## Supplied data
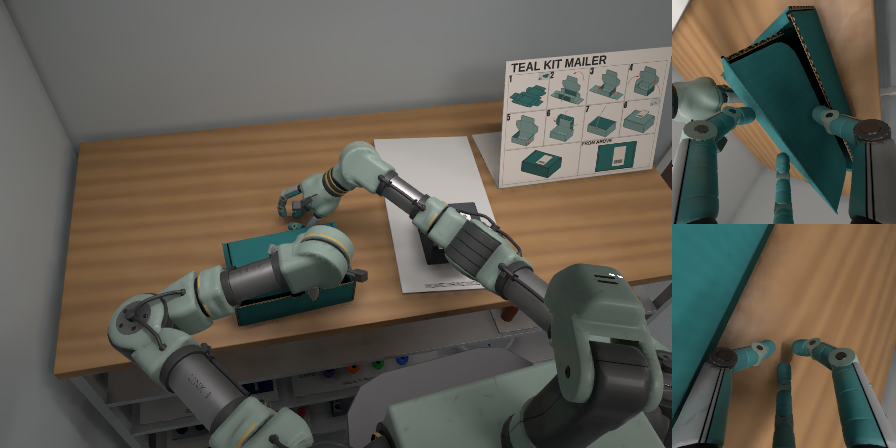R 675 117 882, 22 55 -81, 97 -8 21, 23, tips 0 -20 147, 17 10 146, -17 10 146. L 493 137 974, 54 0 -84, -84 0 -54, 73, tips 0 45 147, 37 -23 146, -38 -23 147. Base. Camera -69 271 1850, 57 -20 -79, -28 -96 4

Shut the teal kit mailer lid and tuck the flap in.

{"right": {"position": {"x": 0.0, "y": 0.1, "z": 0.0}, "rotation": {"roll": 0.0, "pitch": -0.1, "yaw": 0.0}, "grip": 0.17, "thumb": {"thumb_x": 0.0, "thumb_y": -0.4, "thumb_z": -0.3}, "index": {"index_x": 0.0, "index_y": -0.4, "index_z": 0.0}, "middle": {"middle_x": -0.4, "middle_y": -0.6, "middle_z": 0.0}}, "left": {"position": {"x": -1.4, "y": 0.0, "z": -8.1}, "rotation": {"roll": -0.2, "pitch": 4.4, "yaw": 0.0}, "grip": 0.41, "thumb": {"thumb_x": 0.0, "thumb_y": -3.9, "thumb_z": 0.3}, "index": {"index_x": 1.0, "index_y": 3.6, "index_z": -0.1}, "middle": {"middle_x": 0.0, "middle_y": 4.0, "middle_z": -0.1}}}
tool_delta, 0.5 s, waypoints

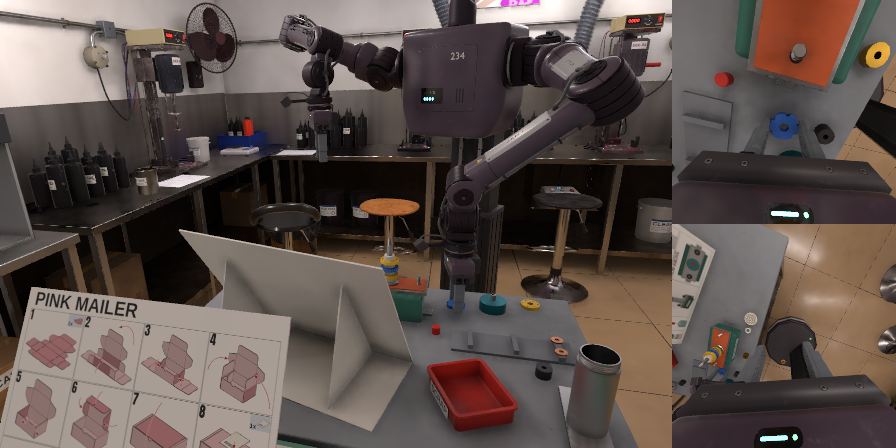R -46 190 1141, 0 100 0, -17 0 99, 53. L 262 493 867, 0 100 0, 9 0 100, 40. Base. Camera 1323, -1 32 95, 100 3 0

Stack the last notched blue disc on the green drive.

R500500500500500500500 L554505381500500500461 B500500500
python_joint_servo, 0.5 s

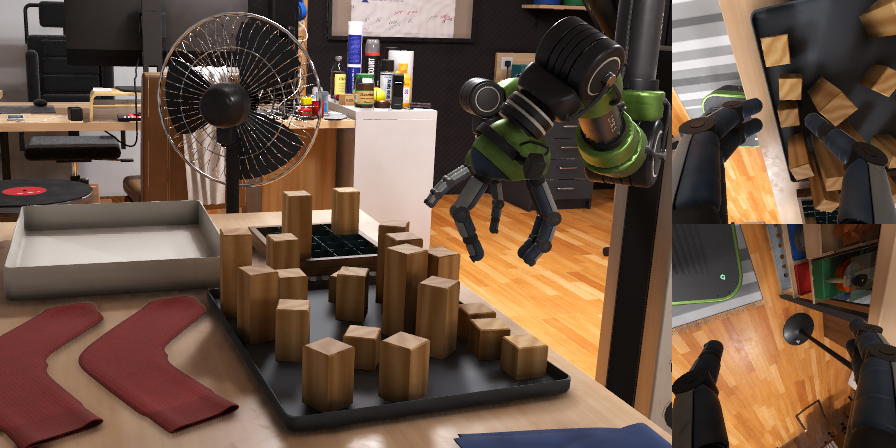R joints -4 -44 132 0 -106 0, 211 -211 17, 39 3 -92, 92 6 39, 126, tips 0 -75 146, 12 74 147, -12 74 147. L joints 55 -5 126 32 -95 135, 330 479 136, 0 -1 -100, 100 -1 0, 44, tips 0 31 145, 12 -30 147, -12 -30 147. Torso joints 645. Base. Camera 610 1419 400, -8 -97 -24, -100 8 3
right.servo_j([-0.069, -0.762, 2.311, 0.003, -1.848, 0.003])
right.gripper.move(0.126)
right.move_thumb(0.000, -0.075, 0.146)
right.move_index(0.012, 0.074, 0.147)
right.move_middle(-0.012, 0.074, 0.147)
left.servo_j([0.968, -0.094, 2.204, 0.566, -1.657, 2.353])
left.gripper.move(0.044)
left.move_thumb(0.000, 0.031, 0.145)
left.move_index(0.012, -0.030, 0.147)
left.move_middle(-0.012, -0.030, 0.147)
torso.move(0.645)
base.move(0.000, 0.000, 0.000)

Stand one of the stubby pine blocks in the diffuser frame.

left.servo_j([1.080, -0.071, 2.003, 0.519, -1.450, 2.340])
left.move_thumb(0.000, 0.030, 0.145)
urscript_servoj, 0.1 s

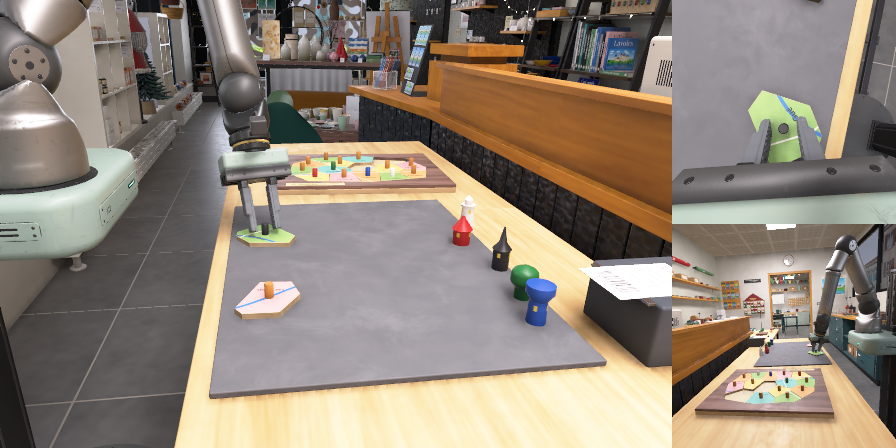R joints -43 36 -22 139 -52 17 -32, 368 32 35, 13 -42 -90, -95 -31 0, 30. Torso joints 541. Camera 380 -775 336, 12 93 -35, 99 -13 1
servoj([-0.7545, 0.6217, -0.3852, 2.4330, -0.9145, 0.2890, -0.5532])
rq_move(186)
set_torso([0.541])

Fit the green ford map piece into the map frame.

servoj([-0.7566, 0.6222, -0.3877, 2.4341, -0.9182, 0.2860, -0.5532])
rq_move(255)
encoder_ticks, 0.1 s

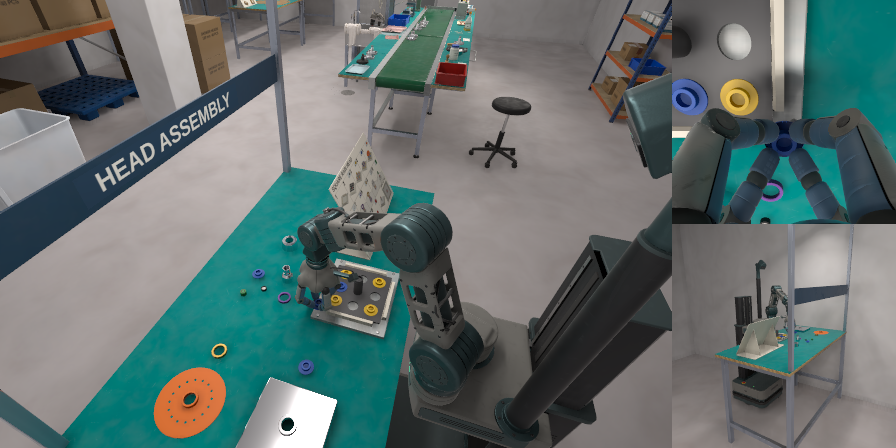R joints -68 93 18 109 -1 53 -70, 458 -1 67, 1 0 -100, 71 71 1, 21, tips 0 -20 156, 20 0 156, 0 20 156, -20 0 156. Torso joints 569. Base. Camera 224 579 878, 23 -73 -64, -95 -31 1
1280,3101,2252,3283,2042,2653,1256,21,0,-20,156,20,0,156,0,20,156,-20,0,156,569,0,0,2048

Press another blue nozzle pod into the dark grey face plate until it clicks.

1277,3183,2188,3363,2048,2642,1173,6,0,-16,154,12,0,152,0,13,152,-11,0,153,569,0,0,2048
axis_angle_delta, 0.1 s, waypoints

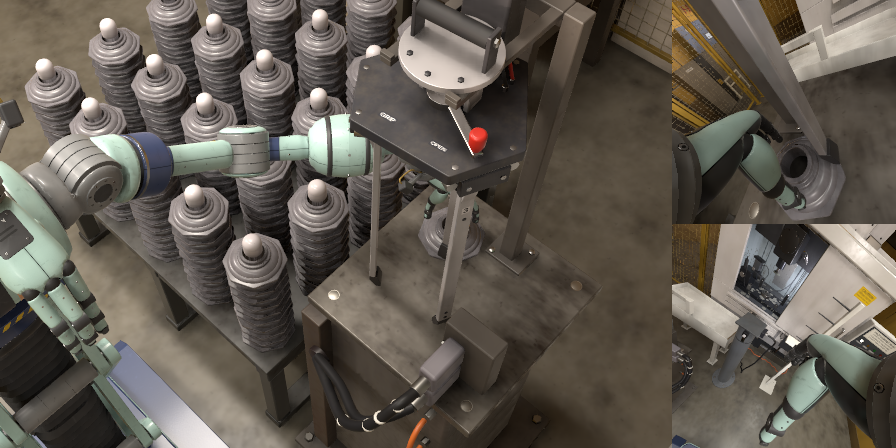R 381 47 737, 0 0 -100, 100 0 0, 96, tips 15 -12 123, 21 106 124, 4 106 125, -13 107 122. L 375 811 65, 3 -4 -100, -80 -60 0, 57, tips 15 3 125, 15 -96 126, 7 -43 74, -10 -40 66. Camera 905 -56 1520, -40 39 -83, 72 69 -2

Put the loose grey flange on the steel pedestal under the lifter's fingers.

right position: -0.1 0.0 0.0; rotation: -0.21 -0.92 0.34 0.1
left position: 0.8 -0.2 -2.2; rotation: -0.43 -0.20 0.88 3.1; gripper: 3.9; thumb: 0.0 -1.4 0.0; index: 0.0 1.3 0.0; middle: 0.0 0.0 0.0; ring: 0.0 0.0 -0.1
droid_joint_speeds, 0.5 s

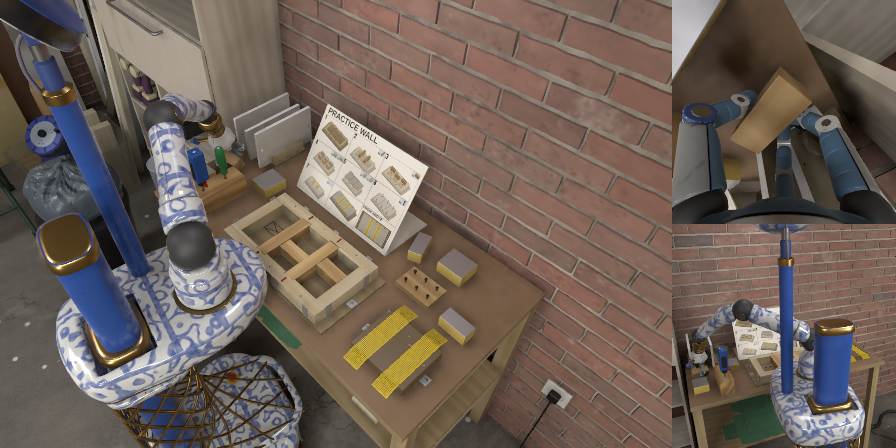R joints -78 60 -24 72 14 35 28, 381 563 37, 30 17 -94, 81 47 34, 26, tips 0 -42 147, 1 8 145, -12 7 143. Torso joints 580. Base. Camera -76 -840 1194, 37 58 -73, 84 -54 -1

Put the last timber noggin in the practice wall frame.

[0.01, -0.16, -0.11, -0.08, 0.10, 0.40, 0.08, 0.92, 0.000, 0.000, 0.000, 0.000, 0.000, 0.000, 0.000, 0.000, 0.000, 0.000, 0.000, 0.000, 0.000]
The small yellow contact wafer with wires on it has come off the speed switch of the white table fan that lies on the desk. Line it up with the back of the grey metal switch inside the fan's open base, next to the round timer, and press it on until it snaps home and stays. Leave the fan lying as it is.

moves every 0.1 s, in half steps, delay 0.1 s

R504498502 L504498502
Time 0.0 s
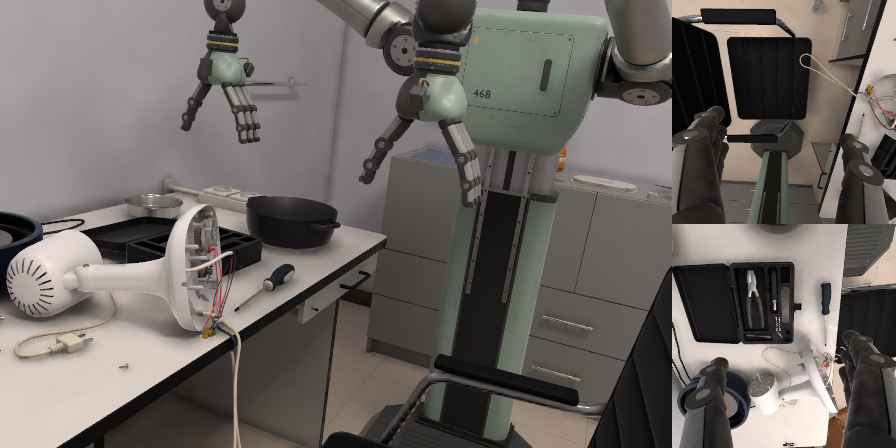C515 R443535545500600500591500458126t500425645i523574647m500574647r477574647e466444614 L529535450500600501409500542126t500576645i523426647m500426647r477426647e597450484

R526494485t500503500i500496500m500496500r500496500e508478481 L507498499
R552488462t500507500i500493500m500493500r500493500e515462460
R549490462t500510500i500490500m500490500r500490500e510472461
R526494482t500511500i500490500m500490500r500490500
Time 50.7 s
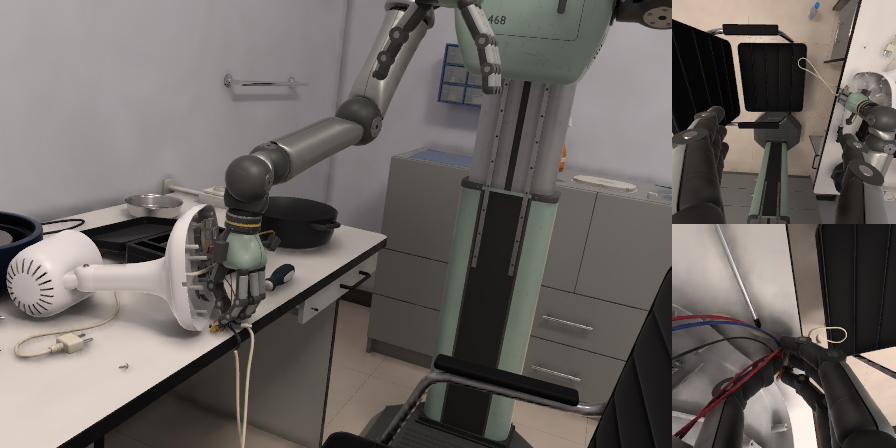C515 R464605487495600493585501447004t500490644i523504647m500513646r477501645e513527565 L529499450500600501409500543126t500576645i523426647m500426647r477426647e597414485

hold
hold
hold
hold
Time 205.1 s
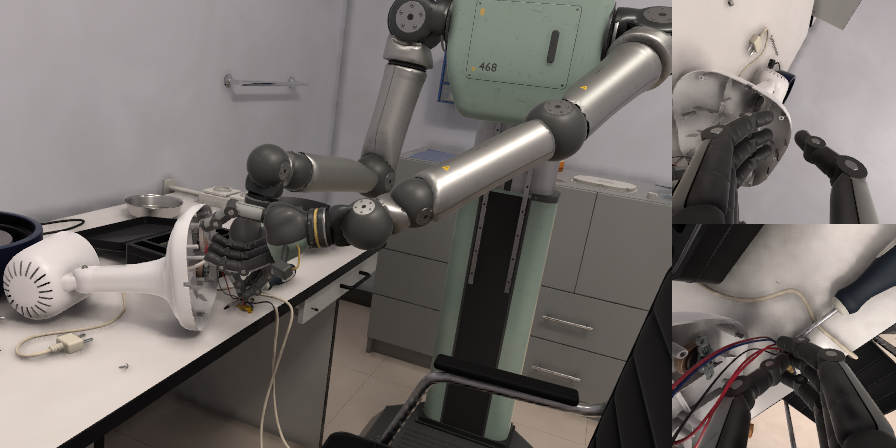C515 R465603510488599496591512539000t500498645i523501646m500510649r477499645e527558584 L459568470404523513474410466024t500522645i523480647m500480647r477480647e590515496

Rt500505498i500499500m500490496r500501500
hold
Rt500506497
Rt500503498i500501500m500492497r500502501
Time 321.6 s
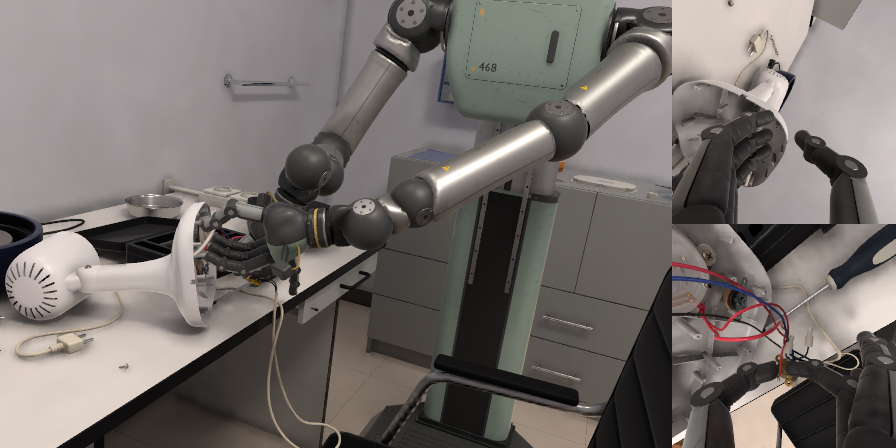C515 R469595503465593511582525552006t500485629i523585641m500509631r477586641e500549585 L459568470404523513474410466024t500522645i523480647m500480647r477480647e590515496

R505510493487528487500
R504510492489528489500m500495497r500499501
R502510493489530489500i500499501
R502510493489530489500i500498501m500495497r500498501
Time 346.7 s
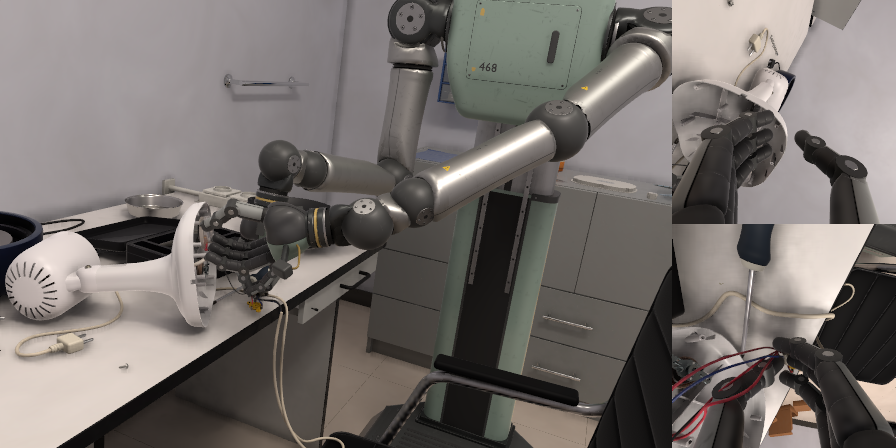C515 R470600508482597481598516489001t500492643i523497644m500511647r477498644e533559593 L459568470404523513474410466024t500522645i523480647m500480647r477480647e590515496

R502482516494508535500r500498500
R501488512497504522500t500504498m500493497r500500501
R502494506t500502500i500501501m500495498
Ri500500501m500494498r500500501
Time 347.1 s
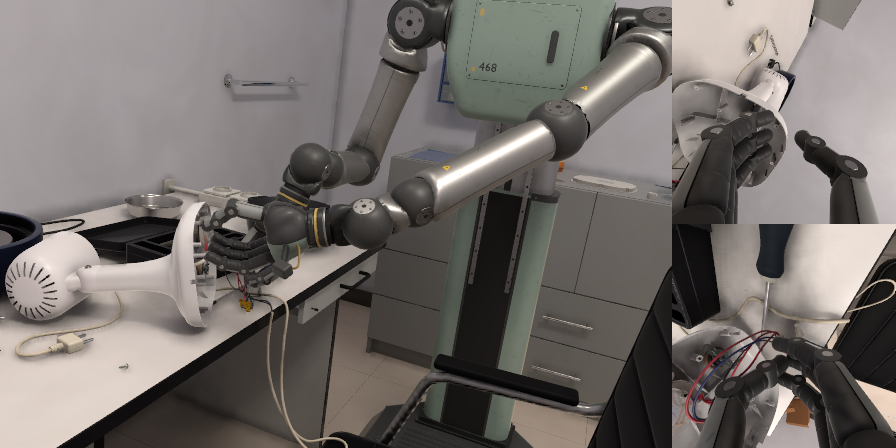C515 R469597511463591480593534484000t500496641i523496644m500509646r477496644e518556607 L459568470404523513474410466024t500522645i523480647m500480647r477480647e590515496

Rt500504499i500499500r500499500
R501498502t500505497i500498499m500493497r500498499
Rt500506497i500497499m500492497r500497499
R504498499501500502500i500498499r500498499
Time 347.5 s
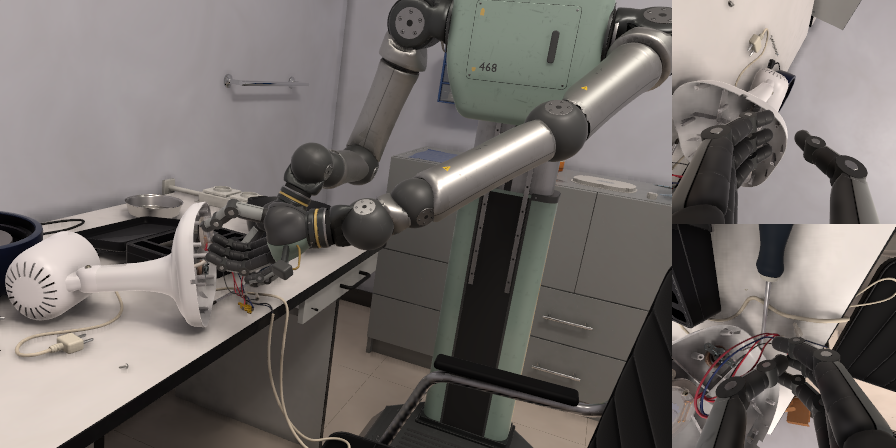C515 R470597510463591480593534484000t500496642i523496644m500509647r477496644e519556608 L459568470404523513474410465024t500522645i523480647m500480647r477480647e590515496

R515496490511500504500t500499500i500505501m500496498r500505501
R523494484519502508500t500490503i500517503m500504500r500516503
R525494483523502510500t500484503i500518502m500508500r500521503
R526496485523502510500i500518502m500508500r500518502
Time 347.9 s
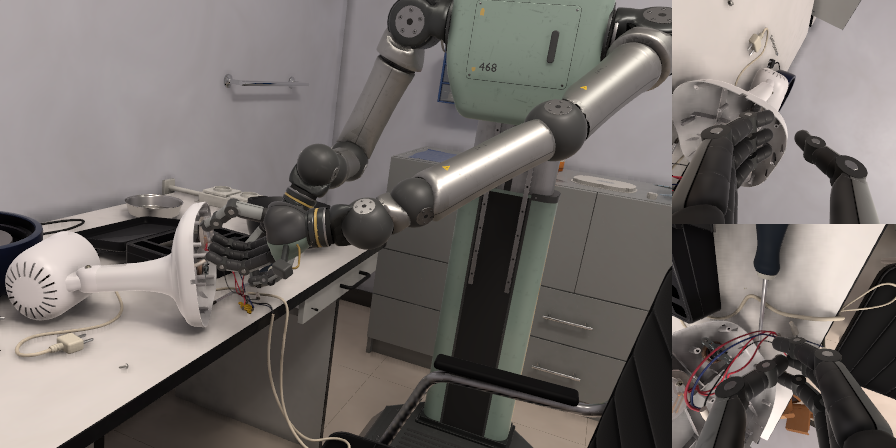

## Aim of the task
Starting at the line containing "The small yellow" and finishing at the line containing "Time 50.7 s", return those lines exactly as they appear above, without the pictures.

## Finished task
The small yellow contact wafer with wires on it has come off the speed switch of the white table fan that lies on the desk. Line it up with the back of the grey metal switch inside the fan's open base, next to the round timer, and press it on until it snaps home and stays. Leave the fan lying as it is.

moves every 0.1 s, in half steps, delay 0.1 s

R504498502 L504498502
Time 0.0 s
C515 R443535545500600500591500458126t500425645i523574647m500574647r477574647e466444614 L529535450500600501409500542126t500576645i523426647m500426647r477426647e597450484

R526494485t500503500i500496500m500496500r500496500e508478481 L507498499
R552488462t500507500i500493500m500493500r500493500e515462460
R549490462t500510500i500490500m500490500r500490500e510472461
R526494482t500511500i500490500m500490500r500490500
Time 50.7 s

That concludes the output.